有可能是在園子裡服侍的婆子媳婦們的。她們白天在園中,晚上回自己家,進出得多了,習以為常,偶然帶著違禁之物,又偶然丟在園中,又偶然被傻大姐揀到。雖然是偶然之偶然,也不能絕對排除這樣的可能。

但是可能性更大的,還不是她們,而是那個偶然進園一次的潘又安——想送給司棋,卻還沒來得及送出。

潘又安是為幽會而來,當然可能攜帶“作案工具”;恰好被鴛鴦驚散,慌亂中可能丟失物品;丟了之後肯定會發現,可是再也沒機會進園來找回了。

不僅是自己沒辦法來找,也不可能告訴司棋、託司棋去找回。一來訊息傳遞不便,二來當時沒來得及送出,事後卻告訴司棋,更給司棋加重了暴露的危險。

但是,如果不找回,也後患無窮。這又不像花兒朵兒點心果子,過一段時間就會腐壞,自己“毀屍滅跡”。香囊呢,如果不刻意剪碎燒化,放在那裡幾年,也還清晰可辨。一旦被人發現,追根溯源,還有可能找到潘又安——外面的小廝偷入大觀園,“雖不免大家賴一回,終不免水落石出”。而一旦查到潘又安,就又一定會牽連出司棋。

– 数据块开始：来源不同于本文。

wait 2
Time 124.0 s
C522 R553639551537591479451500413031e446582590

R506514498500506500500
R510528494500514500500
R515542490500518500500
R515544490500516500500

潘又安出園之後,翻天覆地想這後果,越想越怕,寢食難安。為了避禍,他索性一走了之。反正他走之後,就算追查起來,線索到他這裡中斷,總不能把不知情的司棋入罪吧?

司棋聽說潘又安逃走,非常生氣失望:“縱是鬧了出來,也該死在一處。他自為是男人,先就走了,可見是個沒情意的”。我們讀者看了,也深覺潘又安膽小怯懦,獨自逃脫,不顧愛人,辜負了司棋大膽勇敢的愛。

但,如果加上繡春囊一節,潘又安的逃走既是避禍,也有了保護愛人的成分,他的形象就沒那麼猥瑣了。司棋大膽的愛情,總算沒有“所遇非人”。